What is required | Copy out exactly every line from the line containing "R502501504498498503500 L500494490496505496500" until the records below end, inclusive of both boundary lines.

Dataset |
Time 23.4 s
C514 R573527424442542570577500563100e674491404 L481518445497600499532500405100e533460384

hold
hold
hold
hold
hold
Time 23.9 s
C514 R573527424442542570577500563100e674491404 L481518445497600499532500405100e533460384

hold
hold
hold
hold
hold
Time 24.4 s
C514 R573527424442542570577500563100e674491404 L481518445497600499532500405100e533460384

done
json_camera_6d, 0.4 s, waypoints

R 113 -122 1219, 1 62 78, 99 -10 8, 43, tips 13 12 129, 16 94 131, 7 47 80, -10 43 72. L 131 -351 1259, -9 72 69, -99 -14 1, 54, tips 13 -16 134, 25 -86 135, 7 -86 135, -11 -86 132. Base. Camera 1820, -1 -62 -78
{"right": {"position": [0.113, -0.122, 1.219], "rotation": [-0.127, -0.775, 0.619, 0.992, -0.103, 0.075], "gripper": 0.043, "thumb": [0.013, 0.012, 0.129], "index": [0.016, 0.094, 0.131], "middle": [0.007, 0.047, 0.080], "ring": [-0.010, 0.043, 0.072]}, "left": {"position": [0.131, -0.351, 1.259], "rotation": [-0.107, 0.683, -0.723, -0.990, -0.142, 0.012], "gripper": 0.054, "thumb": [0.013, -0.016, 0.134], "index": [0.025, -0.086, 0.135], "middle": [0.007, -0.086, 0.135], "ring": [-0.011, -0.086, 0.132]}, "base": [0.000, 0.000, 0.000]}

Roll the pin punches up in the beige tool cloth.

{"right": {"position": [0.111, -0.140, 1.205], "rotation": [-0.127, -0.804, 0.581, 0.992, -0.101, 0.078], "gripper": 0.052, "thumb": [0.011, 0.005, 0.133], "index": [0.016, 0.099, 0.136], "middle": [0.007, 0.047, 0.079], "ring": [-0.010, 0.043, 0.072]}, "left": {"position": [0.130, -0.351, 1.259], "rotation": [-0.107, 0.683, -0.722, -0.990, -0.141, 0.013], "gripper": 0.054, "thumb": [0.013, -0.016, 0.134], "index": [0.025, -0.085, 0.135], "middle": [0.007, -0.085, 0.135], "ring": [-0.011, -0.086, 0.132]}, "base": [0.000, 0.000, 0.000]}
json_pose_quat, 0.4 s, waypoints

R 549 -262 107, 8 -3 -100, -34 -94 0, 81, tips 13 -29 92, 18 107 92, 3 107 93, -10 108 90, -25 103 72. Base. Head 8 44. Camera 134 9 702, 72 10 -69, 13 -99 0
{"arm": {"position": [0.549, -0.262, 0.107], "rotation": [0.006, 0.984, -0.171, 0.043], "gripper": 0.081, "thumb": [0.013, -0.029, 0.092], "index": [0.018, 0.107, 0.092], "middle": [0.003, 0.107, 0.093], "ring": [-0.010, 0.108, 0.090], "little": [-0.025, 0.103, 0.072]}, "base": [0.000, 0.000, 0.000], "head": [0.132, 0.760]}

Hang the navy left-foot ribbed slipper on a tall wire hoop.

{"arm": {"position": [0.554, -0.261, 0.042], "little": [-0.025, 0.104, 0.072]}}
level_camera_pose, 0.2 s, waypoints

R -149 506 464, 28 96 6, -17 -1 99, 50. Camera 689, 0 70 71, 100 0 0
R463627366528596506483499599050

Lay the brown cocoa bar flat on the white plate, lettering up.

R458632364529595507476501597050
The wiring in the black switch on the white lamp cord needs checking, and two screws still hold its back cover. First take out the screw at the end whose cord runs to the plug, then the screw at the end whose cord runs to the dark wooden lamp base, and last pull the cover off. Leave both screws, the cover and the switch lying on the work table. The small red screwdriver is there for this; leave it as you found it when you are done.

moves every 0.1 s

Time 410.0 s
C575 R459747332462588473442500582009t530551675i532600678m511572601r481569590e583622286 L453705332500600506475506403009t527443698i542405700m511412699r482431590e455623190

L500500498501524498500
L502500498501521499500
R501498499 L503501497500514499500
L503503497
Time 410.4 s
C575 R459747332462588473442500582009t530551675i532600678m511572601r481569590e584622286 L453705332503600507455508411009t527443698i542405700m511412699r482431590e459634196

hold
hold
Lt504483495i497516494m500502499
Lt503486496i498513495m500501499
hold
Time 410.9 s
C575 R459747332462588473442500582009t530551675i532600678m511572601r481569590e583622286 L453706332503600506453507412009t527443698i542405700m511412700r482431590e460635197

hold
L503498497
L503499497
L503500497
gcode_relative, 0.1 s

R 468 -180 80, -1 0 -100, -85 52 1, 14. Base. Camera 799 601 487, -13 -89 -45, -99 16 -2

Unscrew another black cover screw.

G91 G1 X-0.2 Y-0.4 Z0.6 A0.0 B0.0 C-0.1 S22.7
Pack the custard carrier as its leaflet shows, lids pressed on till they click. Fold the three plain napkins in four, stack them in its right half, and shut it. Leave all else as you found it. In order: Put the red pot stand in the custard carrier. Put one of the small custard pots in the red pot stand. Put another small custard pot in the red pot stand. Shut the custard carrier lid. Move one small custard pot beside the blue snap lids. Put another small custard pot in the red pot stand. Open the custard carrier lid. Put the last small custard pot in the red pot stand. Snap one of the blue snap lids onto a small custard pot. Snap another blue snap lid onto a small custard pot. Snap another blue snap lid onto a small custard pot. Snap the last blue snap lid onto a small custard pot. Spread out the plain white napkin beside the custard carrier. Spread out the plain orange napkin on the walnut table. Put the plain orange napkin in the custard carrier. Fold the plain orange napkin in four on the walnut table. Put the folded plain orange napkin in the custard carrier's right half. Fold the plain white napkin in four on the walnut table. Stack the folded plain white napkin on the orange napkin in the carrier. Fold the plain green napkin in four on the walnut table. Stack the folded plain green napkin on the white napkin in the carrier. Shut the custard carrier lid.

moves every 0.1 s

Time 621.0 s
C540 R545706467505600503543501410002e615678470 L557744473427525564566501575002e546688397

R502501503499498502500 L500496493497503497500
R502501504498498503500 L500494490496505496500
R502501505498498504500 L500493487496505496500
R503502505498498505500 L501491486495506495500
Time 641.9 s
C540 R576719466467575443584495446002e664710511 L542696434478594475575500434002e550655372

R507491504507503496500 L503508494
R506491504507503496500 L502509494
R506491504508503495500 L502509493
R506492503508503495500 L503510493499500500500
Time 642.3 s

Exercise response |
R502501504498498503500 L500494490496505496500
R502501505498498504500 L500493487496505496500
R503502505498498505500 L501491486495506495500
Time 641.9 s
C540 R576719466467575443584495446002e664710511 L542696434478594475575500434002e550655372

R507491504507503496500 L503508494
R506491504507503496500 L502509494
R506491504508503495500 L502509493
R506492503508503495500 L503510493499500500500
Time 642.3 s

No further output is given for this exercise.